The goal of this clinical trial is to investigate the efficacy and safety of intravenous infusions of allogeneic adipose tissue-derived mesechymal stromal cells in patients with recently diagnosed non-ischemic heart failure in restoring cardiac function compared to placebo. The primary outcome of this trial is the change in left ventricular ejection fraction 6 month after treatment compared to placebo. Participants will be given two treatments with one month apart of either allogeneic adipose tissue-derived mesechymal stromal cells or placebo.

Study Overview

Status

Withdrawn

Conditions

Intervention / Treatment

Detailed Description

Non-ischemic heart failure (NIHF) is the leading reason for heart transplantation. The disease can be caused by several different factors, which include genetic disposition, inflammation, hypertension, alcohol consumption, and arrhythmia. Regardless of the aetiology, immune activation in myocardium leads to collagen deposition and decreases the function of heart. There are currently no treatment options, which reverse the inflammatory component in NIHF.

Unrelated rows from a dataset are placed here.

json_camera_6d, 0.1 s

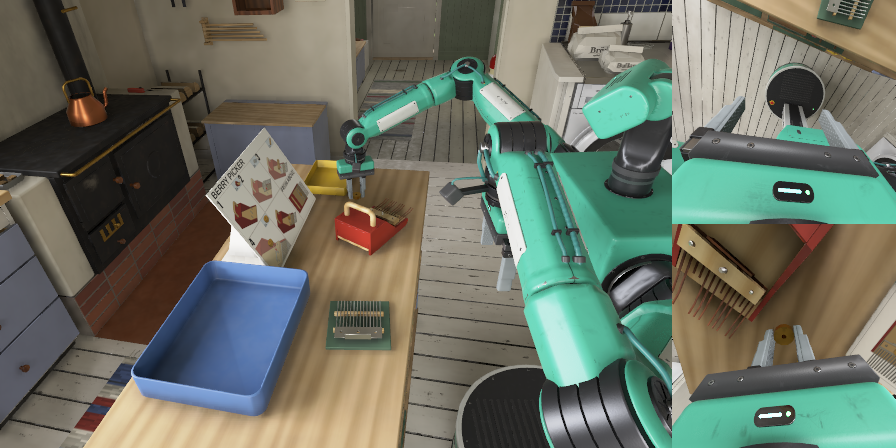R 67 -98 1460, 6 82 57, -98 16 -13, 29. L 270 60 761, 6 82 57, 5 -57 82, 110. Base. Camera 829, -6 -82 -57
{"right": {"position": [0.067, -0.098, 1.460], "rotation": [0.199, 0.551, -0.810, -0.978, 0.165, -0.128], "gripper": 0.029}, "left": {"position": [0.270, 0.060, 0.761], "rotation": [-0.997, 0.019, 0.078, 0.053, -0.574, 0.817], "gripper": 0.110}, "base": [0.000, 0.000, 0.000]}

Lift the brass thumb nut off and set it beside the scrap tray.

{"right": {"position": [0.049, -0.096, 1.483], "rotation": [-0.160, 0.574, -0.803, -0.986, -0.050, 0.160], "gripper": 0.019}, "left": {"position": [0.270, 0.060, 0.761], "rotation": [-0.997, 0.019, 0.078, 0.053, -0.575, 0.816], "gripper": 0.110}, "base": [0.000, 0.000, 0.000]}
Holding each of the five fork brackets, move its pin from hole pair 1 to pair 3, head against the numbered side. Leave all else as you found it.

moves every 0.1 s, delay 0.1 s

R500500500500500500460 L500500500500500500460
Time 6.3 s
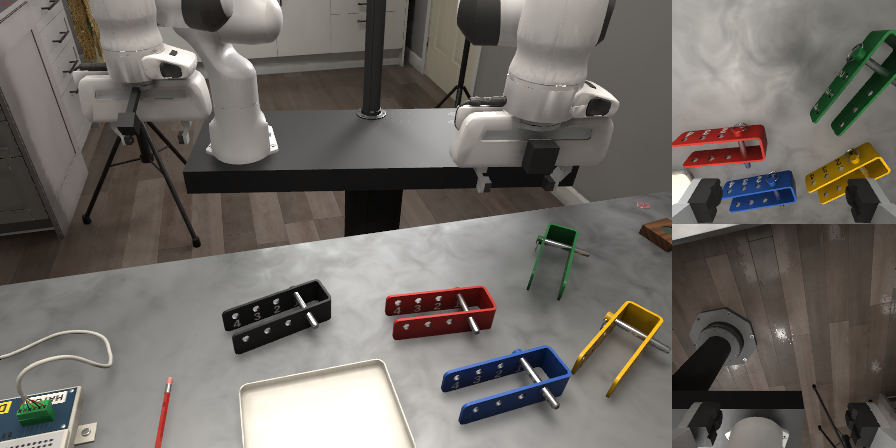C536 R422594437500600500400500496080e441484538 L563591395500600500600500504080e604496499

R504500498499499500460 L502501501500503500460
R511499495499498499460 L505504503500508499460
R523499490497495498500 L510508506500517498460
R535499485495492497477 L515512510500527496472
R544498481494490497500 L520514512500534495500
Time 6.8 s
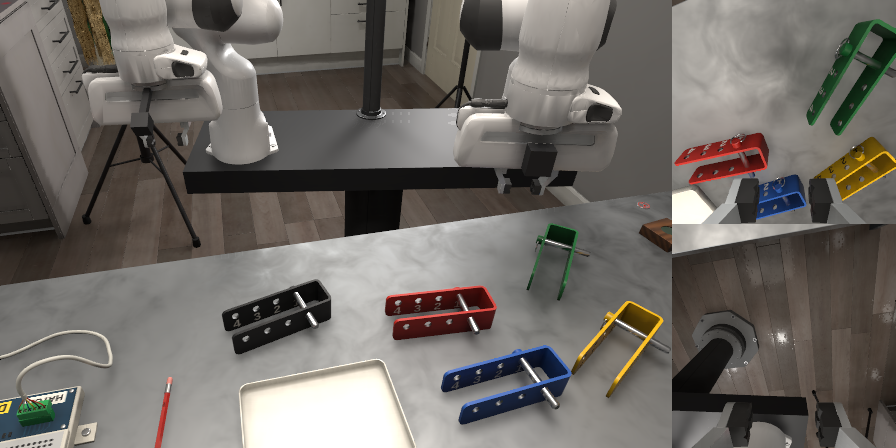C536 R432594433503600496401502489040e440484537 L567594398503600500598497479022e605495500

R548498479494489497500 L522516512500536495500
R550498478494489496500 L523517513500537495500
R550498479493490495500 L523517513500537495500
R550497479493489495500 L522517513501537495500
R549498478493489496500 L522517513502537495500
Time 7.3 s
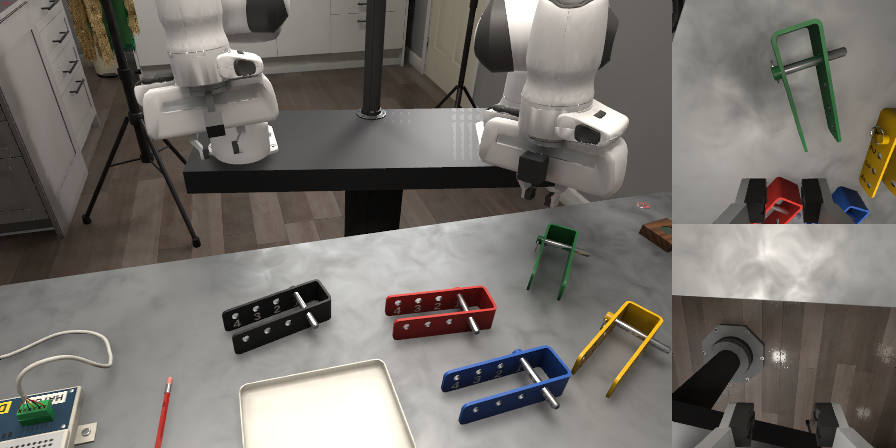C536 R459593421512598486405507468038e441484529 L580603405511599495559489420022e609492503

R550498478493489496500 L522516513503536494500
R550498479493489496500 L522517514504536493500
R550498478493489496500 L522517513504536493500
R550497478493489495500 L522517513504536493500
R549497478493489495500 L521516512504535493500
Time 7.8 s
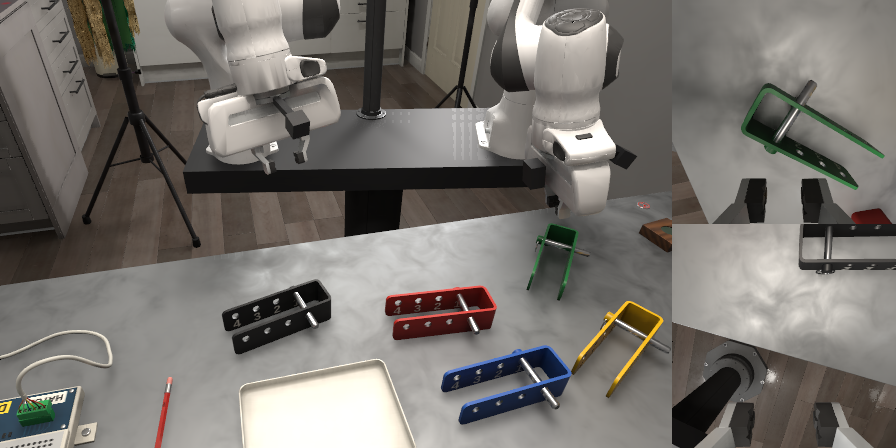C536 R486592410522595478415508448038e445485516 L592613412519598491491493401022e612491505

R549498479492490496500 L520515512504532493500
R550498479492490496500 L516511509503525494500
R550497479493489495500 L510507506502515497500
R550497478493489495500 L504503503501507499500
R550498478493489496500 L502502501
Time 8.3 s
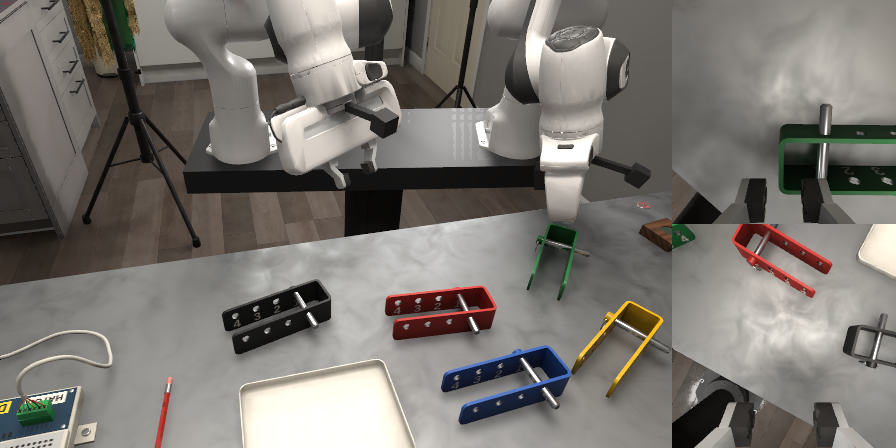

For the past decade, cell therapy has been tested as treatment option for ischemic and non-ischemic heart failure. Especially the mesenchymal stromal cell (MSC) has shown encouraging results for their potential to improve cardiac function in patients with non-ischemic heart failure along with its safety. The cardiac improvement may be related to the immunomodulation as MSC is known by its ability to modulate the immune system and has successfully been applied clinically as a novel active immunosuppressor.

We aim to conduct a clinical trial in which patients recently diagnosed with NIHF will be randomized to either treatment with two intravenous infusions of allogeneic MSCs obtained from adipose tissue (C2C_ASC110) or placebo (Cryostor® CS10) 4 weeks apart. The objective is to evaluate the safety and effect of MSCs on cardiac function.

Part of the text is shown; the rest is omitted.